"Star Trek" Lives

On a February weekend in 1974, when I was 11 years old, I went to the happiest wake I've ever attended. It was called the International Star Trek Convention. Held in a bunch of overcrowded ballrooms in New York City's Americana Hotel, where anxious fire marshals kept interrupting the festivities to clear the aisles, it was a charming, amateurish, collegial celebration—one of the earliest in what became a torrent of Trek conventions over the next few years. I went with my older brother and my dad, and what had brought us and 10,000 others together at five bucks a head was the beautiful corpse of a great TV show that had been off the air for nearly five years. We went to screenings of favorite episodes, watched a parade of people dressed up as "Trek" characters and sat rapt at reminiscences delivered by some of the show's cast, including a surprise visit from Mr. Spock himself, Leonard Nimoy. (William Shatner, a.k.a. Captain Kirk, hadn't yet acquiesced to participate in the convention-scene carny, though he soon would.) You could get away with smoking in hotels back then, and I remember an area called the "dealers' room"—a space where sellers trafficked in comic books, Super-8 home movies, sci-fi books and magazines, and oodles of "Trek" memorabilia—reeking of tobacco. (Story continued below...)

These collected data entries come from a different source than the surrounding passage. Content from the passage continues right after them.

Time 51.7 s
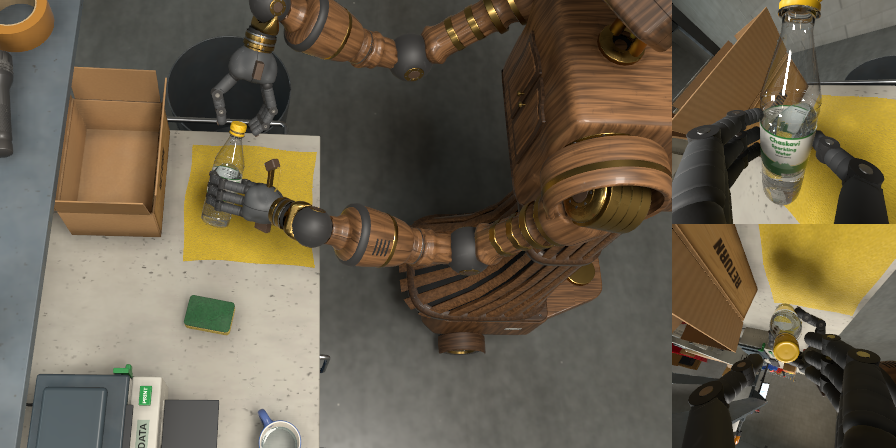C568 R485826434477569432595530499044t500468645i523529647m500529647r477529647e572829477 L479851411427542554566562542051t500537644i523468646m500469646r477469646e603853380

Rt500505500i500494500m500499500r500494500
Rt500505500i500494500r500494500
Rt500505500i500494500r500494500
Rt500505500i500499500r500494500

But it was the company, not the second-hand smoke, that made me lightheaded. I was surrounded, for the first time, by like-minded "Trekkies." (Later that term took on a pejorative ring, and fans coined "Trekkers" instead. Potay-to, potah-to.) We were largely a band of pasty-faced mouth breathers, many wearing thick, black-framed glasses and sporting long, stringy hair. Still, I don't remember feeling a trace of shame. I'd found my people. We spoke the same language. We loved the ritualistic invocation of our favorite catchphrases—"Beam me up," "Warp factor 10," "Set phasers on stun," and Dr. McCoy's perpetual declaration, "He's dead, Jim"—though the clear favorite, uttered by chief engineer Scott, was, "I canna change the laws of physics, Cap'n." We knew the product better than the people who'd made it. More important, we'd begun to push what had been marginal movie-genre ephemera—science fiction, fantasy, costumed-superhero stories—into the mainstream. I couldn't see it then, but we were pioneers in a techno-nerd meritocracy that people like Bill Gates would come to embody. We were witnessing the gestation of a new brand of fan culture, and on our way to a paradigm that would redefine geek as chic.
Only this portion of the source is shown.